Once the distinction between military targets and civilian targets is effectively dead, it becomes increasingly impossible to keep alive the illusion that separates legitimate war from illegitimate terrorism.  The distinction, in the final analysis, comes down to the claims made by the perpetrators in question.  Both terrorist leaders and military generals make identical claims: Our cause is obviously just; we only wish to serve our nation; we have the right to maintain our way of life; we aim at nothing other than our freedom; we are committed to minimizing casualties; we are only acting out of self-defense; we wish to avoid any harm to innocent people; we are sorry that innocent people were killed; we did explore peaceful ways of solving the problem; we never wanted any violence but our enemies left us with no choice; it is their fault that we have to resort to war; we never really killed any innocent person because everyone we targeted was guilty by association . . .

Both groups of perpetrators agree on the legitimacy and morality of organized violence and the real or potential harm to noncombatants, provided, of course, that “certain conditions” are met.  And it so happens, quite predictably, that every time “we” attack them these “certain conditions” are found to have been fully met; but that every time “they” attack us it is found that those “certain conditions” were definitely not met.

In order to figure out which side’s actions are legitimate and moral, we would have to decide which side’s claims we would be willing to accept regarding the justness of their cause, the purity of their intentions, the legality of the means used, and the guilt of their victims.

Who decides, then, as to which side’s interpretation is correct regarding whether or not the “certain conditions” in question were actually met?  In most cases, it is the perpetrators themselves who act as their own judges and, unsurprisingly, find the defendants not guilty.  The futility of this kind of “justice” is obvious.

When a similar dispute arises in civilized societies regarding, for example, the death of a single person, we refuse to take either party’s claims at face value, which is why we have courts and judges and juries and laws and procedures to decide the matter in as fair and transparent a manner as possible.  On the other hand, when it comes to the killing of hundreds, or thousands, or millions of people . . .  somehow we don’t feel that the matter should be referred to a neutral authority who would have jurisdiction over both parties, which is why the United Nations or the International Court of Justice are such impotent bodies.   The powerful nations of the world are not willing to accept any neutral authority to judge any dispute in which they are a party.  I suspect this is due to their awareness of how flimsy and ridiculous their defense will look like if it was actually made in a real court.

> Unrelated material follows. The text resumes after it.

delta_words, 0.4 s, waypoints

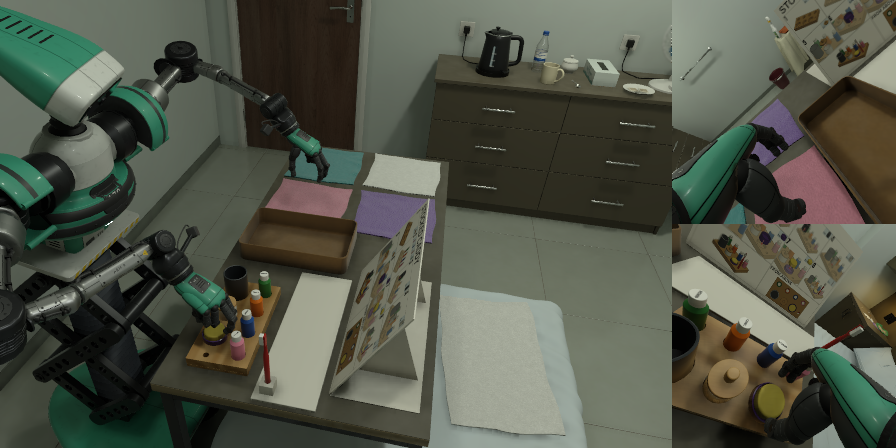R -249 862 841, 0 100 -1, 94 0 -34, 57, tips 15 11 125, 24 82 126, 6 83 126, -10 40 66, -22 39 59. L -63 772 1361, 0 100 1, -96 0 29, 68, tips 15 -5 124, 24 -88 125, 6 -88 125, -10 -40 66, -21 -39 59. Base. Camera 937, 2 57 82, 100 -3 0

This tendency to  judge while refusing to be judged is an important characteristic of powerful nations; it is a tendency that sends out a loud and clear message to everyone:  In any conflict, the side that is able to kill and destroy the most, and is then able to get away with it, will not only be victorious but its cause will also be celebrated as righteous and just.  Those whom we have labelled “terrorists” are merely people who have received, accepted, and internalized this message . . . and are actively putting it into practice.  If we don’t like what “they” are doing, perhaps we should take a closer look at their underlying logic and then, given we can exercise enough courage, compare it with the logic that motivates “us.”

In the absence of a legitimate and neutral authority that is able to implement its judgments, the question of just and unjust forms of organized violence will continue to elude the possibility of effective resolution.  In the absence of such an authority, disputes will continue to be settled either by the threat or by the actual use of deadly force.  As military technology advances, the world is going to become become more and more dangerous.  The forces of globalization will ensure that if a single place on earth is unsafe, no place on earth can enjoy safety.  So long as inequality before the law remains the basic principle of international politics, it will remain impossible to consistently and logically maintain the distinction between “war” and “terrorism.”